Some of us have tried, some of us have tried very hard to separate ourselves from God, but I agree with Paul.  Absolutely nothing, nothing can separate us from the love of God – not even the sins we have committed.  Ultimately I believe God’s love will overcome anything we have done to distance ourselves from God.  Those who believe this life is a test, a trail, and only those who commit their lives to Christ will be rewarded with eternal life, have a different understanding of this passage.

I believe that Christ’s victory over death demonstrates that Paul was right those who deny God by thought word and deed in this life will come to know and experience God’s love after their death.  To think that the God who created the heavens and earth will fail to reach any one of us, is to underestimate the depth of God’s love for us.  God never gives up on us.

Not only does Paul speak to the power of God’s love, he also asks, “If God is for us, who is against us?”  And, “He who did not withhold his own Son, but gave him up for all of us, will he not with him also give us everything else?”  These questions speak to the depth of God’s love for you and for me.

 

Still, those of us who know God’s love fall short again and again and we do not follow the two great commandments .   We know to love God and love one another; but we are unable to do so at times.  So I find comfort in what Paul’s has written.  And, the parable of mustard seed that Jesus tells in today’s gospel encourages me to keep trying.  Jesus says of the mustard seed, “It is the smallest of all the seeds, but when it has grown it is the greatest of shrubs and becomes a tree, so that the birds of the air come and make nests in its branches.”

This parable encourages me because there are times when I don’t feel my faith is adequate for the task before me.  Yet, this parable reminds me that God needs only a little to accomplish great things.  As we say in one of the dismissal at Morning Prayer, “Glory to God whose power, working in us, can do infinitely more than we can ask or imagine.”

The gospel continues with more examples of what Jesus says the kingdom of heaven in like.  It is easy to understand the hidden treasure and the pearl for which a person is willing to invest all they have to obtain it as meaning the kingdom of God is to be valued above all else. But then we have the parable of the net which catches both good and bad fish.  Jesus says, “So it will be at the end of the age. The angels will come out and separate the evil from the righteous and throw them into the furnace of fire, where there will be weeping and gnashing of teeth.”
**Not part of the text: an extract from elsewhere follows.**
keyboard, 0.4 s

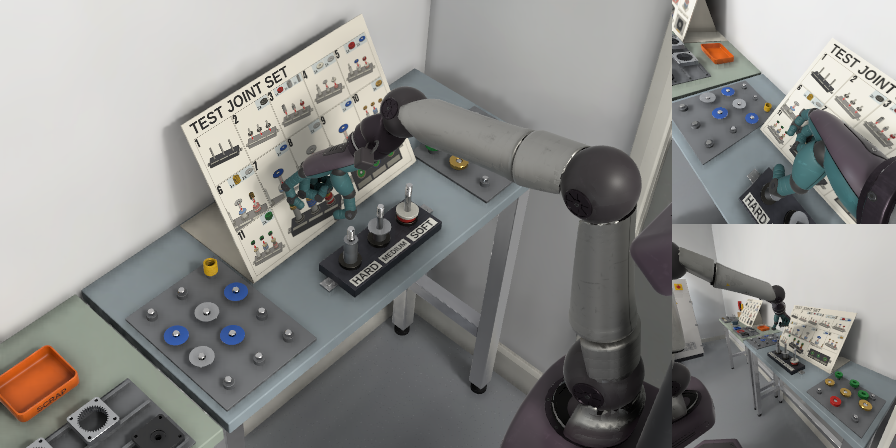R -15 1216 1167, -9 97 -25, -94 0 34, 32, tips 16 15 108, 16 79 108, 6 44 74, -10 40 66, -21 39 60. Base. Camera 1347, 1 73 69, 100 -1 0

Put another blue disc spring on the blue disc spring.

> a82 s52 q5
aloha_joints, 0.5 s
Last Sunday, in our gospel, Jesus told the parable of the wheat and the tares – or weeds, in which at the harvest the wheat and the weeds are to be separated and the weeds thrown into the fire.  Passages such as these two, seem to contradict what I was saying about Paul is writing – that nothing can separate us from the love of God suggesting instead that God’s love will ultimate destroy those who are evil.

I read one commentator simply make the point that although there will come a time when the good and bad are to be “separated and sent to their respective destinations,” this is God’s responsibility – not ours.  I agree, but to this I would add that the furnace, or fire, is used to separate impurities from precious metals.  And, if we believe that we are all created in God image, we can understand that though the process of removing impurities may be painful and result in weeping and gnashing of teeth, it is necessary to recover what is of value within each of us.

So, rather than, view this as referring to separating good people from bad people, I find it helpful to acknowledge that we are all flawed, in that we all sin and we suffer as a result.  It may be painful to remember what we have done and to make amends, but it is necessary for us to move forward and follow the two great commandments.

Difficult, but not impossible because, it only takes a tiny bit of faith for God to accomplish wonderful things through us!

Let us pray.

Loving and gracious God, we give you thanks for showing us the depth of your love through your Son, Jesus Christ.  Help us, we pray, to follow your commandments and use us to accomplish your purpose.  We offer our prayers in the name of the Father, the Son, and the Holy Spirit.  Amen.